This interview appears in full at Ms. magazine. Tune in to Looking Back, Moving Forward for more.
Aimee Allison founded She the People to empower more of us to envision an America redefined and inspired by women of color. As its president, she launches and spearheads efforts to demonstrate the political power of women as color and advance racial, economic, and gender justice.
As part of the first episode of the new Ms. Studios podcast Looking Back, Moving Forward, Allison talked to me about her vision for a feminist future, rewriting the American story, and what it will take for us to build a better democracy.
There are three huge cultural forces that we’re dealing with right now, and we have since the inception of this country: racism and white supremacy — at its core, it has a lot to do with anti-Blackness and anti-Indigenous people; patriarchy and male supremacy, in all the ways that we have seen [in] the culture, even now; and market capitalism.

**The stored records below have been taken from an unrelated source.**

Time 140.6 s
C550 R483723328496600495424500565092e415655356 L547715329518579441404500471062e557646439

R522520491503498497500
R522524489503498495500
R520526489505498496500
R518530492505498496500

And all of these forces have pressed on and limited our review of what’s possible. Why am I going into this speech? Because it’s very important, in this time, where our democracy has faltered. We have a regime in charge who’s trying to take us back to the 1850s — before Reconstruction and the 14th Amendment, and birthright citizenship, and all the things that our predecessors, our godmothers, had fought for.
Those things are at risk of being removed, fast as they can, and it’s important that we recognize the role of women, from the very beginning of the country until now.
I don’t know about you, but [I] had to say the Pledge of Allegiance, growing up in Ohio. I had a story about the founding fathers, and their wisdom, and things like that, but we have to break the spell that we have been under about what this country is in order for us to create something new — and Black women,more than most people, throughout history, have been able to see through the lies and to embrace a justice vision.
That was true when the founding documents were crafted — by a bunch of slaveholding people, who wrote in there that Black people were not human, and Native people were not human — until now.
The forces that have taken over the U.S. have taken over many places. It’s a global thing that’s happening, in places like Hungary, and it happened in places like Brazil, the Philippines, and others, and what we do know is that this legacy that women were born into. At our very best, women-led movements have been central to both defining what’s possible in terms of justice and having the infrastructure in terms of fighting for democracy.
That’s one person, one vote. That’s a society where people can live with dignity. Women-led movements, at their best, can be that, and that has been true, certainly, for 250 years, since the U.S. was around, but that is why I have focused on women of color. As a Black woman, I understand the specific and very powerful role that we have had.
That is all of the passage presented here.